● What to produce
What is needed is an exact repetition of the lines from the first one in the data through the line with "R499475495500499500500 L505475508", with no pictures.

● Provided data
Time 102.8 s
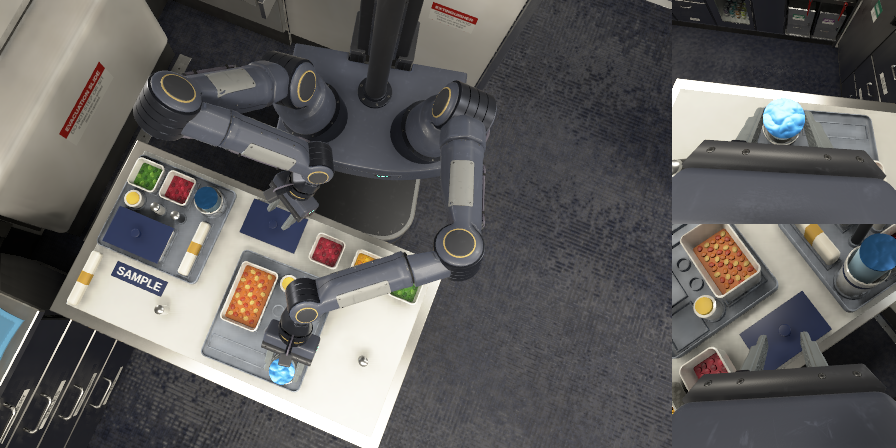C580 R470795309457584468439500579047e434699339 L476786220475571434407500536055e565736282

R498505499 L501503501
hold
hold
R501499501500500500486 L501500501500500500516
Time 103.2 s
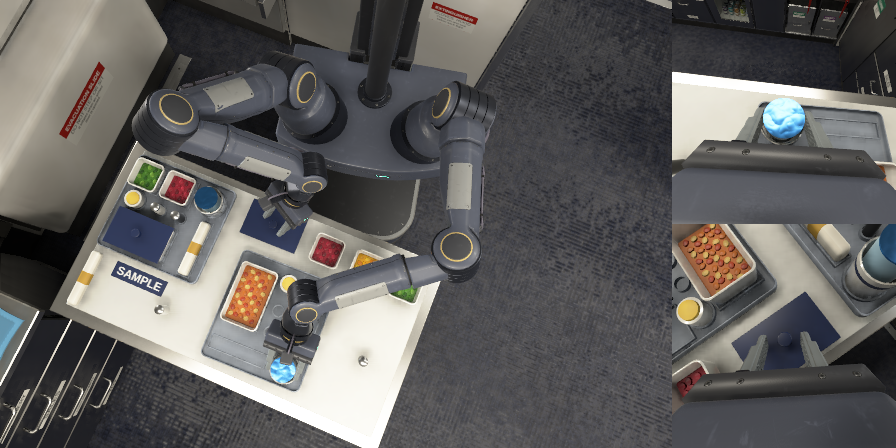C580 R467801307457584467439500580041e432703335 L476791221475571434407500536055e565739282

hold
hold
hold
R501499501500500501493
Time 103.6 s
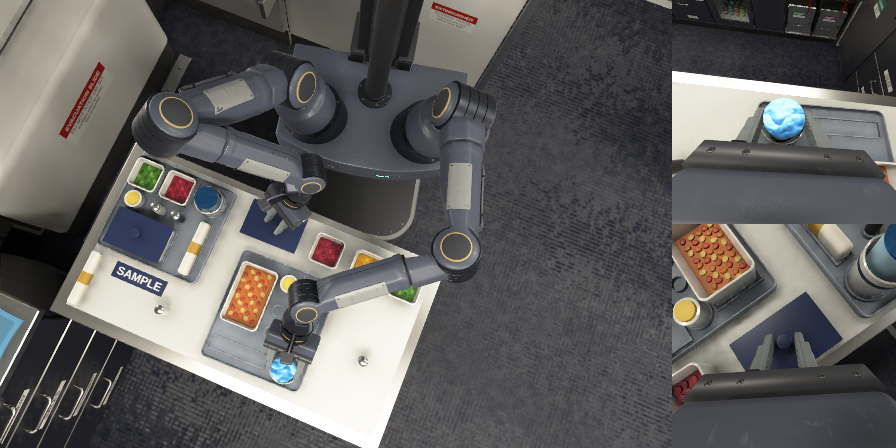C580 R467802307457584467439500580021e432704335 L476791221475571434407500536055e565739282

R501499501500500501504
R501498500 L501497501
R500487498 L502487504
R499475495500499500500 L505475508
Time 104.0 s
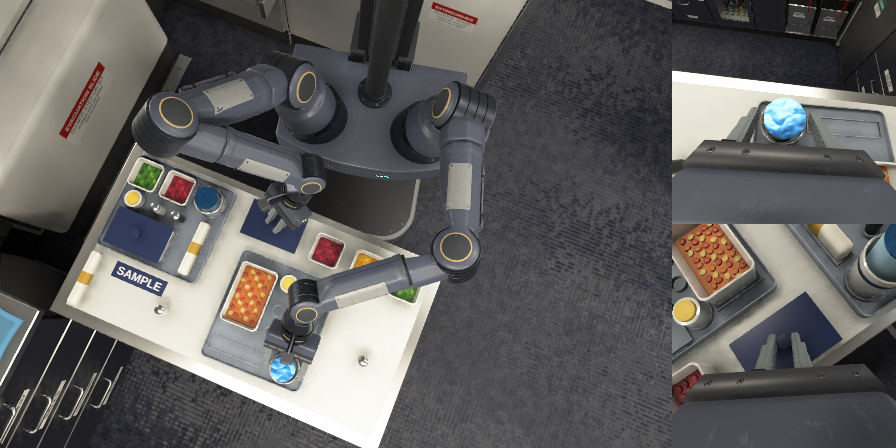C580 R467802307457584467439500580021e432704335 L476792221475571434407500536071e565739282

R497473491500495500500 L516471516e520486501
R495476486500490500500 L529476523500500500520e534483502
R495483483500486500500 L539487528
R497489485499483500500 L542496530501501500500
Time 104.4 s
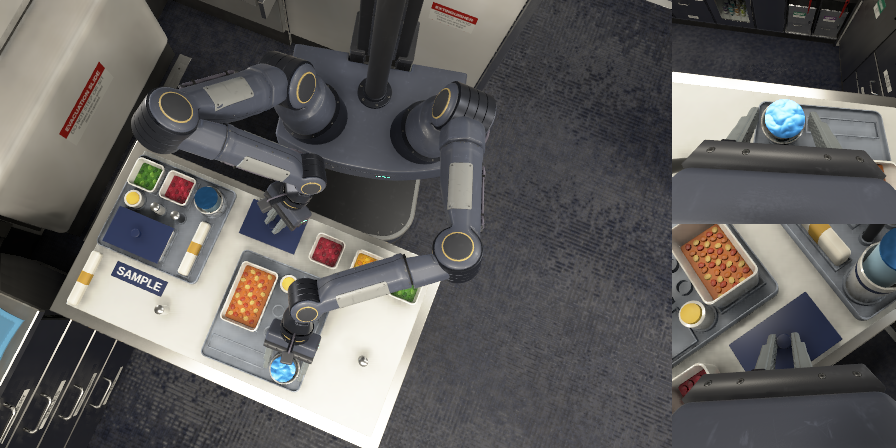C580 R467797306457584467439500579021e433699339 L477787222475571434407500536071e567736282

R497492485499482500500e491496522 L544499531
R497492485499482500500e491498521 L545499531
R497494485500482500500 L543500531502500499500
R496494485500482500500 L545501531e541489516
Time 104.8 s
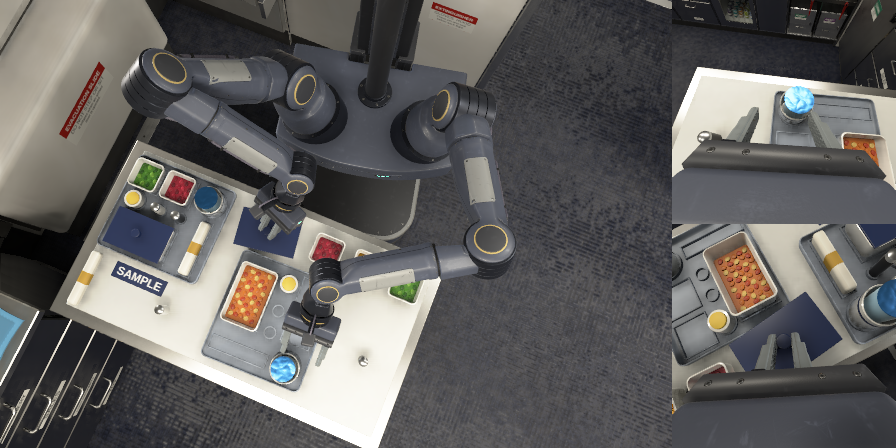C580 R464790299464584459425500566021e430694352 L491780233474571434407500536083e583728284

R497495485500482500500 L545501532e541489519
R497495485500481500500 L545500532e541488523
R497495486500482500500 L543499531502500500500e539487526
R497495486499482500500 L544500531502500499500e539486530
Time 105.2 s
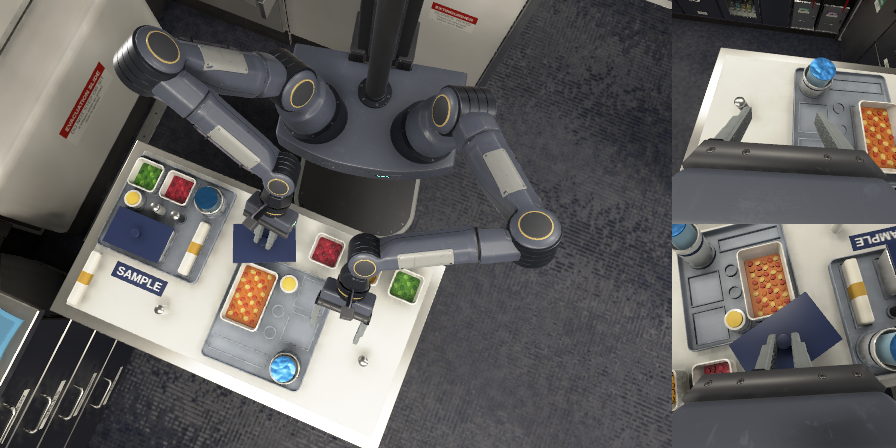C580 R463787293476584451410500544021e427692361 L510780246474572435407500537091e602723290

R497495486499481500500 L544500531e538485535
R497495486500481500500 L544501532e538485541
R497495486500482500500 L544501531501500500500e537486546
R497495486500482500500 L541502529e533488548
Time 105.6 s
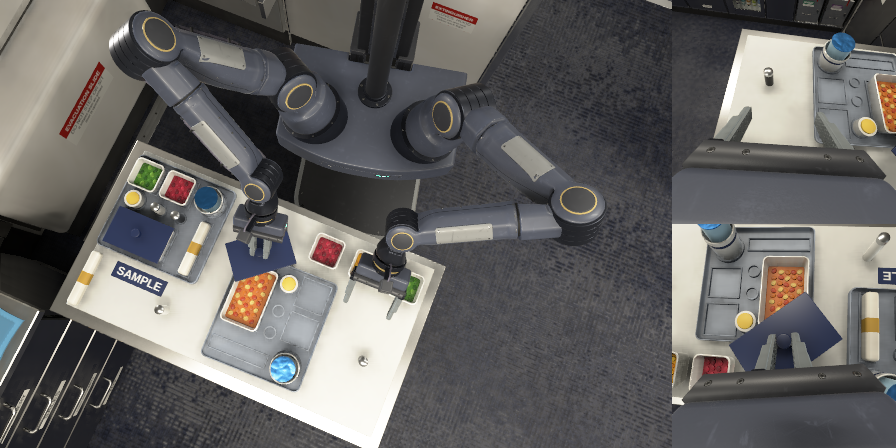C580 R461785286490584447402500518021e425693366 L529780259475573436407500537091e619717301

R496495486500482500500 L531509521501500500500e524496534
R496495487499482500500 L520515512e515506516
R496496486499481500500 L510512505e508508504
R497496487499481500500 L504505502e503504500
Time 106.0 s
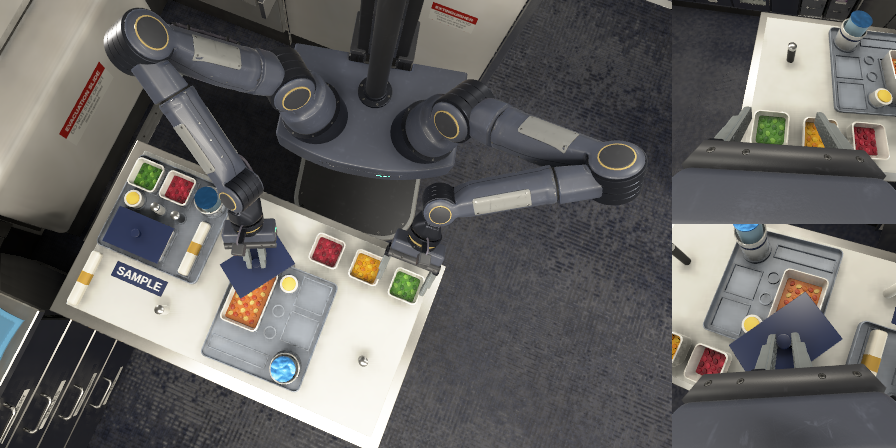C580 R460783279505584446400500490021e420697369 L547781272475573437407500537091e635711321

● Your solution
Time 102.8 s
C580 R470795309457584468439500579047e434699339 L476786220475571434407500536055e565736282

R498505499 L501503501
hold
hold
R501499501500500500486 L501500501500500500516
Time 103.2 s
C580 R467801307457584467439500580041e432703335 L476791221475571434407500536055e565739282

hold
hold
hold
R501499501500500501493
Time 103.6 s
C580 R467802307457584467439500580021e432704335 L476791221475571434407500536055e565739282

R501499501500500501504
R501498500 L501497501
R500487498 L502487504
R499475495500499500500 L505475508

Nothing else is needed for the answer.